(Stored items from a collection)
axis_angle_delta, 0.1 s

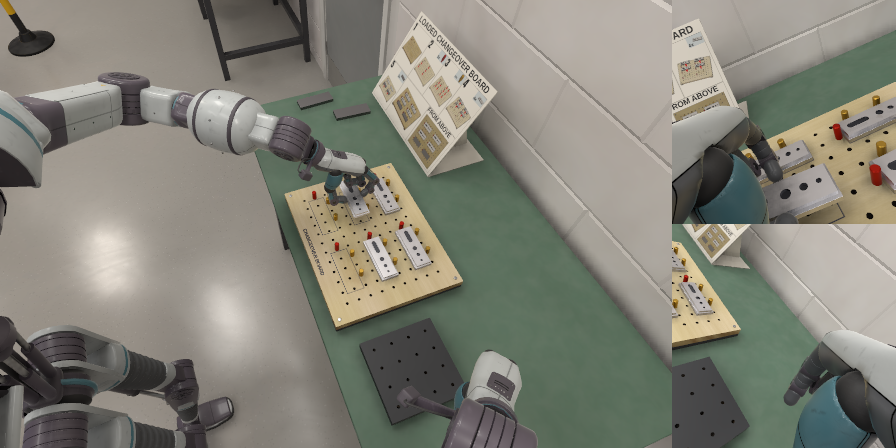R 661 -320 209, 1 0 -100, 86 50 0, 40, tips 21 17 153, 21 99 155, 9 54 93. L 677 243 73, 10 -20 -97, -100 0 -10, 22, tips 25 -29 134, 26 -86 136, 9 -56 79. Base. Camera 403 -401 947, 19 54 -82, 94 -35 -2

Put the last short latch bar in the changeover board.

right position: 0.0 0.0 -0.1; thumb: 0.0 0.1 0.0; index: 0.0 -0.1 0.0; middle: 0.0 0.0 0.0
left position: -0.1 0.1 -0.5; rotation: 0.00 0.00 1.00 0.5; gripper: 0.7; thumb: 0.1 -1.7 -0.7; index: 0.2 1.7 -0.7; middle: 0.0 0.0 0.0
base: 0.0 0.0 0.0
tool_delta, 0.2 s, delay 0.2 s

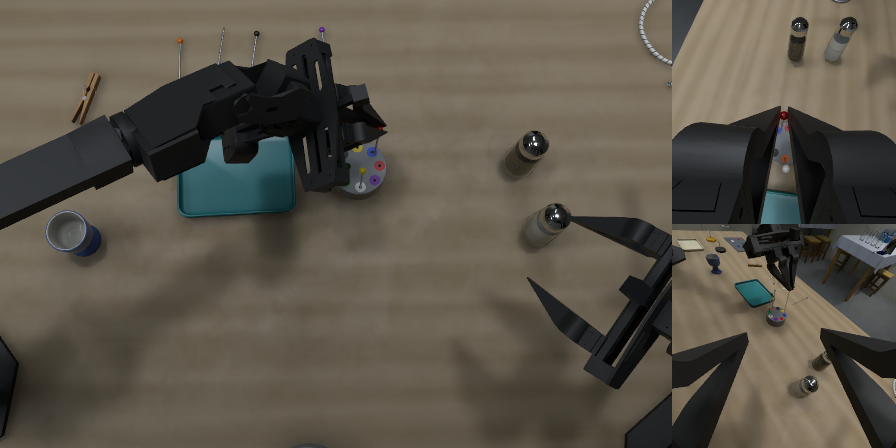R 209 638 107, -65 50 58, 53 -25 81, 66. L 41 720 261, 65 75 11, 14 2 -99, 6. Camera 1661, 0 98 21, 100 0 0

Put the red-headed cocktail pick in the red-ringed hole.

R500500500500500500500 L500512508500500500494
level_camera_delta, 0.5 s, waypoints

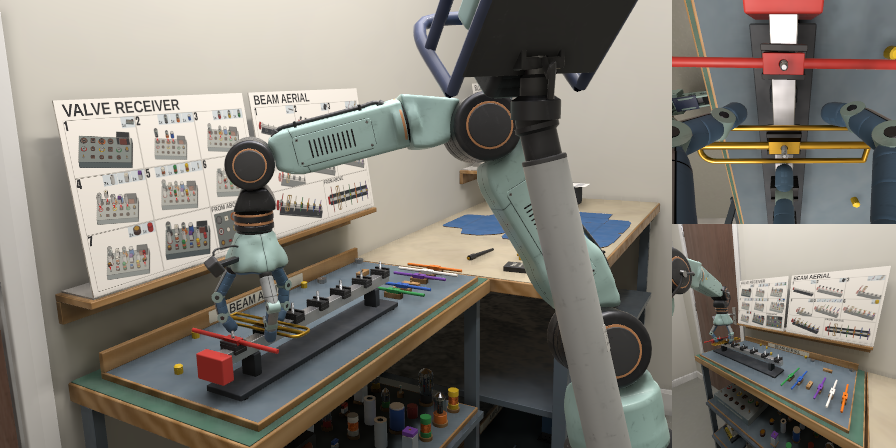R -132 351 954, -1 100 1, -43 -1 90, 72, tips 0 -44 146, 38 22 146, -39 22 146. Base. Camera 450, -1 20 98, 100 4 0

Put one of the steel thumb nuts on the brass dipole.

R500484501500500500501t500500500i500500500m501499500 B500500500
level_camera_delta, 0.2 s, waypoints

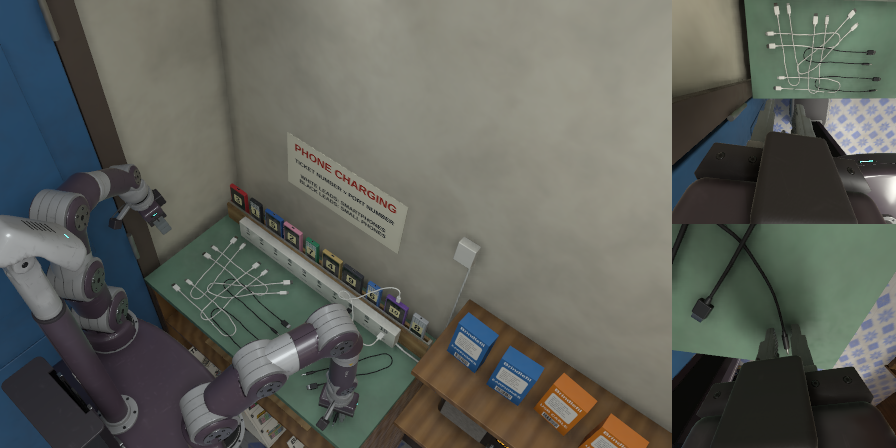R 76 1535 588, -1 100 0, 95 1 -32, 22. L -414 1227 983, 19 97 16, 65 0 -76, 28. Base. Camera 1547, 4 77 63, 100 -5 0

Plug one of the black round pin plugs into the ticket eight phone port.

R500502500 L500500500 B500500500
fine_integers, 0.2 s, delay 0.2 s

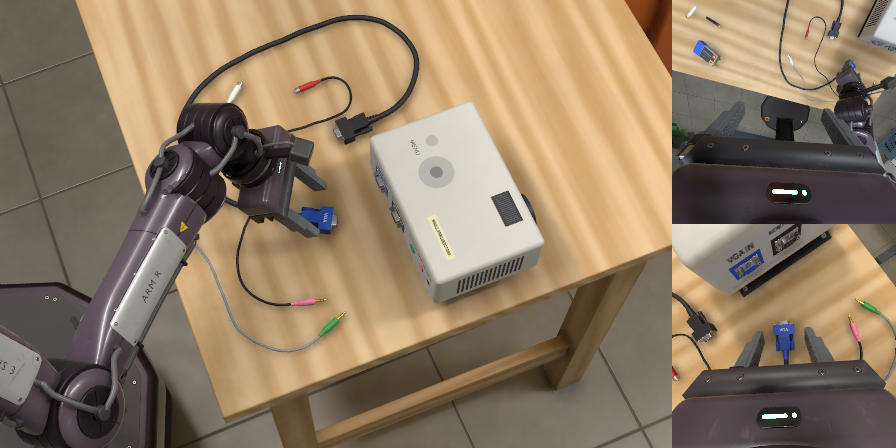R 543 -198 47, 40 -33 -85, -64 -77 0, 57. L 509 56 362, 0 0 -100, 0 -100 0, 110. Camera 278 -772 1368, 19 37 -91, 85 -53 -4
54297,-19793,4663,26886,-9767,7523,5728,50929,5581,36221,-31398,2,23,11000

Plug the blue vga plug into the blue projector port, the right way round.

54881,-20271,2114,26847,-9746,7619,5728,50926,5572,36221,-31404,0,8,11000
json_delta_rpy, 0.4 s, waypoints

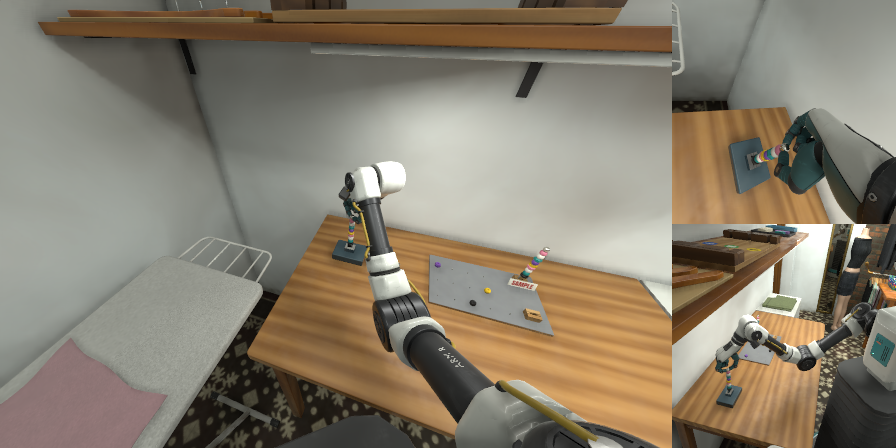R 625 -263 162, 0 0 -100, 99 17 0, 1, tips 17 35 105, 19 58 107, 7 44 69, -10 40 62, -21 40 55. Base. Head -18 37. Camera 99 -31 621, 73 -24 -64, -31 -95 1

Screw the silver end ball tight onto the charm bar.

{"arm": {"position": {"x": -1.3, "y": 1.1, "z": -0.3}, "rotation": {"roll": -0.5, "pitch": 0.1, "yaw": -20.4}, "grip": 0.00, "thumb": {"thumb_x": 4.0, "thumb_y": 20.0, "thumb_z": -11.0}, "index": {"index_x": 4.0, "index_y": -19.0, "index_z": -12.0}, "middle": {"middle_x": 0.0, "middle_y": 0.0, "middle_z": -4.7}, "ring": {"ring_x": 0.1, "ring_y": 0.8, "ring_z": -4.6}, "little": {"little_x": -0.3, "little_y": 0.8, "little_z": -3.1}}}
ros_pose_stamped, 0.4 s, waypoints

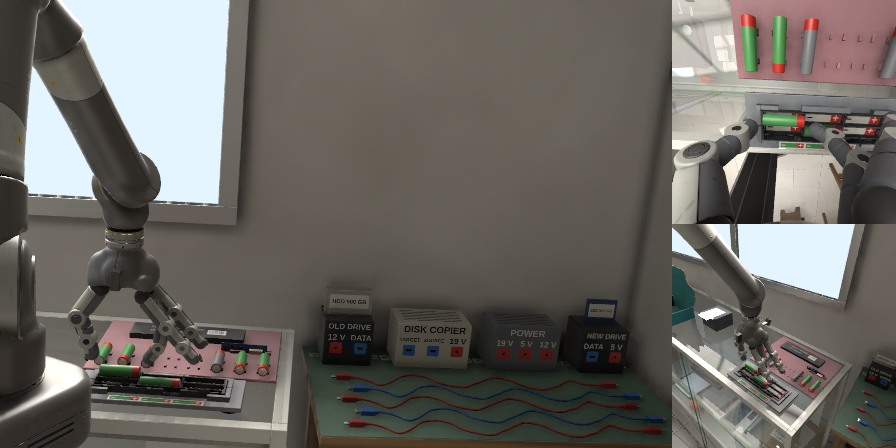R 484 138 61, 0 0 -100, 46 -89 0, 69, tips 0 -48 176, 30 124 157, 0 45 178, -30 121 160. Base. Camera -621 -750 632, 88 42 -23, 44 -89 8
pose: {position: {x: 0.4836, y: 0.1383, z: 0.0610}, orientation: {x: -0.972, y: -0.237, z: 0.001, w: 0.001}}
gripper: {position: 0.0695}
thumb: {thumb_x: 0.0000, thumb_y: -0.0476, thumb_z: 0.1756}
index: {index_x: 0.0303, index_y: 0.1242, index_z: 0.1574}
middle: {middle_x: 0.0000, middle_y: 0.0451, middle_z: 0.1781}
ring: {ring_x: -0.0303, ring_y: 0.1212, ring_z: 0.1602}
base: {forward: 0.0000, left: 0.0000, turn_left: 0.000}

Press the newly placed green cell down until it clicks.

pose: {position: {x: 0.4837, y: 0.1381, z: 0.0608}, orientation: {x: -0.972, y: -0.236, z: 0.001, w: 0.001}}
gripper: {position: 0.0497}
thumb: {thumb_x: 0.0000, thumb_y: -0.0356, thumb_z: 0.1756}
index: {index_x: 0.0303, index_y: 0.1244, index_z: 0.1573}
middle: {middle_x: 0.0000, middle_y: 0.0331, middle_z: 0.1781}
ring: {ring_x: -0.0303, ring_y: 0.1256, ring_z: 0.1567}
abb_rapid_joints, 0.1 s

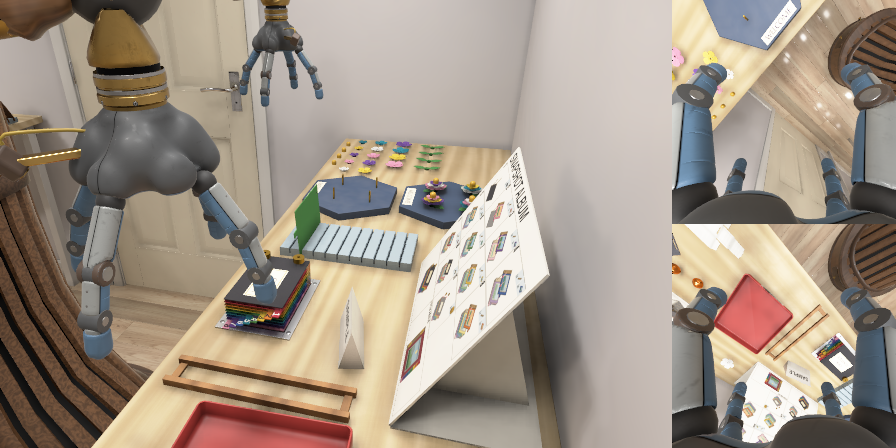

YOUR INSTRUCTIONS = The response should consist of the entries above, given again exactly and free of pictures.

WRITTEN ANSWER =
axis_angle_delta, 0.1 s

R 661 -320 209, 1 0 -100, 86 50 0, 40, tips 21 17 153, 21 99 155, 9 54 93. L 677 243 73, 10 -20 -97, -100 0 -10, 22, tips 25 -29 134, 26 -86 136, 9 -56 79. Base. Camera 403 -401 947, 19 54 -82, 94 -35 -2

Put the last short latch bar in the changeover board.

right position: 0.0 0.0 -0.1; thumb: 0.0 0.1 0.0; index: 0.0 -0.1 0.0; middle: 0.0 0.0 0.0
left position: -0.1 0.1 -0.5; rotation: 0.00 0.00 1.00 0.5; gripper: 0.7; thumb: 0.1 -1.7 -0.7; index: 0.2 1.7 -0.7; middle: 0.0 0.0 0.0
base: 0.0 0.0 0.0
tool_delta, 0.2 s, delay 0.2 s

R 209 638 107, -65 50 58, 53 -25 81, 66. L 41 720 261, 65 75 11, 14 2 -99, 6. Camera 1661, 0 98 21, 100 0 0

Put the red-headed cocktail pick in the red-ringed hole.

R500500500500500500500 L500512508500500500494
level_camera_delta, 0.5 s, waypoints

R -132 351 954, -1 100 1, -43 -1 90, 72, tips 0 -44 146, 38 22 146, -39 22 146. Base. Camera 450, -1 20 98, 100 4 0

Put one of the steel thumb nuts on the brass dipole.

R500484501500500500501t500500500i500500500m501499500 B500500500
level_camera_delta, 0.2 s, waypoints

R 76 1535 588, -1 100 0, 95 1 -32, 22. L -414 1227 983, 19 97 16, 65 0 -76, 28. Base. Camera 1547, 4 77 63, 100 -5 0

Plug one of the black round pin plugs into the ticket eight phone port.

R500502500 L500500500 B500500500
fine_integers, 0.2 s, delay 0.2 s

R 543 -198 47, 40 -33 -85, -64 -77 0, 57. L 509 56 362, 0 0 -100, 0 -100 0, 110. Camera 278 -772 1368, 19 37 -91, 85 -53 -4
54297,-19793,4663,26886,-9767,7523,5728,50929,5581,36221,-31398,2,23,11000

Plug the blue vga plug into the blue projector port, the right way round.

54881,-20271,2114,26847,-9746,7619,5728,50926,5572,36221,-31404,0,8,11000
json_delta_rpy, 0.4 s, waypoints

R 625 -263 162, 0 0 -100, 99 17 0, 1, tips 17 35 105, 19 58 107, 7 44 69, -10 40 62, -21 40 55. Base. Head -18 37. Camera 99 -31 621, 73 -24 -64, -31 -95 1

Screw the silver end ball tight onto the charm bar.

{"arm": {"position": {"x": -1.3, "y": 1.1, "z": -0.3}, "rotation": {"roll": -0.5, "pitch": 0.1, "yaw": -20.4}, "grip": 0.00, "thumb": {"thumb_x": 4.0, "thumb_y": 20.0, "thumb_z": -11.0}, "index": {"index_x": 4.0, "index_y": -19.0, "index_z": -12.0}, "middle": {"middle_x": 0.0, "middle_y": 0.0, "middle_z": -4.7}, "ring": {"ring_x": 0.1, "ring_y": 0.8, "ring_z": -4.6}, "little": {"little_x": -0.3, "little_y": 0.8, "little_z": -3.1}}}
ros_pose_stamped, 0.4 s, waypoints

R 484 138 61, 0 0 -100, 46 -89 0, 69, tips 0 -48 176, 30 124 157, 0 45 178, -30 121 160. Base. Camera -621 -750 632, 88 42 -23, 44 -89 8
pose: {position: {x: 0.4836, y: 0.1383, z: 0.0610}, orientation: {x: -0.972, y: -0.237, z: 0.001, w: 0.001}}
gripper: {position: 0.0695}
thumb: {thumb_x: 0.0000, thumb_y: -0.0476, thumb_z: 0.1756}
index: {index_x: 0.0303, index_y: 0.1242, index_z: 0.1574}
middle: {middle_x: 0.0000, middle_y: 0.0451, middle_z: 0.1781}
ring: {ring_x: -0.0303, ring_y: 0.1212, ring_z: 0.1602}
base: {forward: 0.0000, left: 0.0000, turn_left: 0.000}

Press the newly placed green cell down until it clicks.

pose: {position: {x: 0.4837, y: 0.1381, z: 0.0608}, orientation: {x: -0.972, y: -0.236, z: 0.001, w: 0.001}}
gripper: {position: 0.0497}
thumb: {thumb_x: 0.0000, thumb_y: -0.0356, thumb_z: 0.1756}
index: {index_x: 0.0303, index_y: 0.1244, index_z: 0.1573}
middle: {middle_x: 0.0000, middle_y: 0.0331, middle_z: 0.1781}
ring: {ring_x: -0.0303, ring_y: 0.1256, ring_z: 0.1567}
abb_rapid_joints, 0.1 s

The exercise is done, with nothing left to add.